Angeles T S, Steffler C, Bartlett B A, Hudkins R L, Stephens R M, Kaplan D R, Dionne C A
Department of Cell Biology, Cephalon, Inc., 145 Brandywine Parkway, West Chester, Pennsylvania, 19380, USA.
Anal Biochem. 1996 Apr 5;236(1):49-55. doi: 10.1006/abio.1996.0130.
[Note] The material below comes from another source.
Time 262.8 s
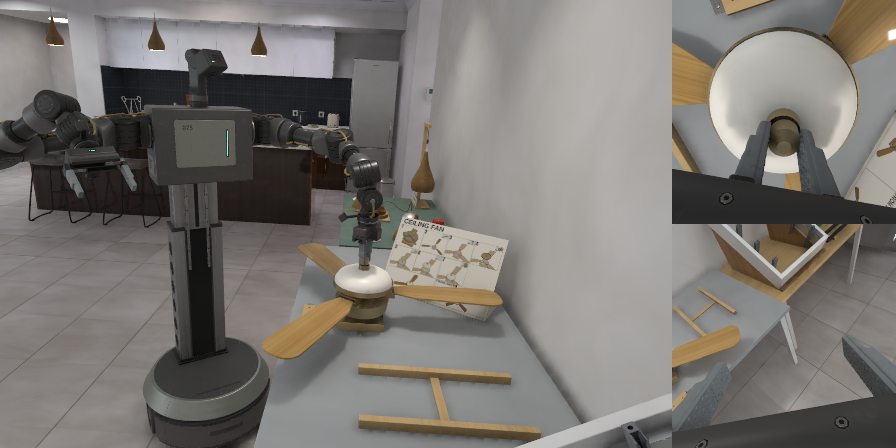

A 96-well microtiter enzyme-linked immunosorbent assay was developed to assay the activity of the cytoplasmic domain of trkA tyrosine kinase. The assay involves immobilization of phospholipase C- gamma/glutathione S-transferase fusion protein on a microtiter plate, addition of the kinase reaction mixture, and detection by an antibody to phosphotyrosine followed by an alkaline phosphatase-conjugated second antibody. The substrate used in this system, phospholipase C-gamma, is one of several biologically important substrates for the phosphorylation reaction of receptor-linked tyrosine kinases. The assay was then used to characterize kinase inhibitory activities of various small molecules including analogs of K-252a.
开发了一种96孔微量滴定酶联免疫吸附测定法来检测trkA酪氨酸激酶胞质结构域的活性。该测定法包括将磷脂酶C-γ/谷胱甘肽S-转移酶融合蛋白固定在微量滴定板上,加入激酶反应混合物,并通过抗磷酸酪氨酸抗体随后是碱性磷酸酶偶联的二抗进行检测。该系统中使用的底物磷脂酶C-γ是受体连接的酪氨酸激酶磷酸化反应的几种生物学重要底物之一。然后该测定法用于表征包括K-252a类似物在内的各种小分子的激酶抑制活性。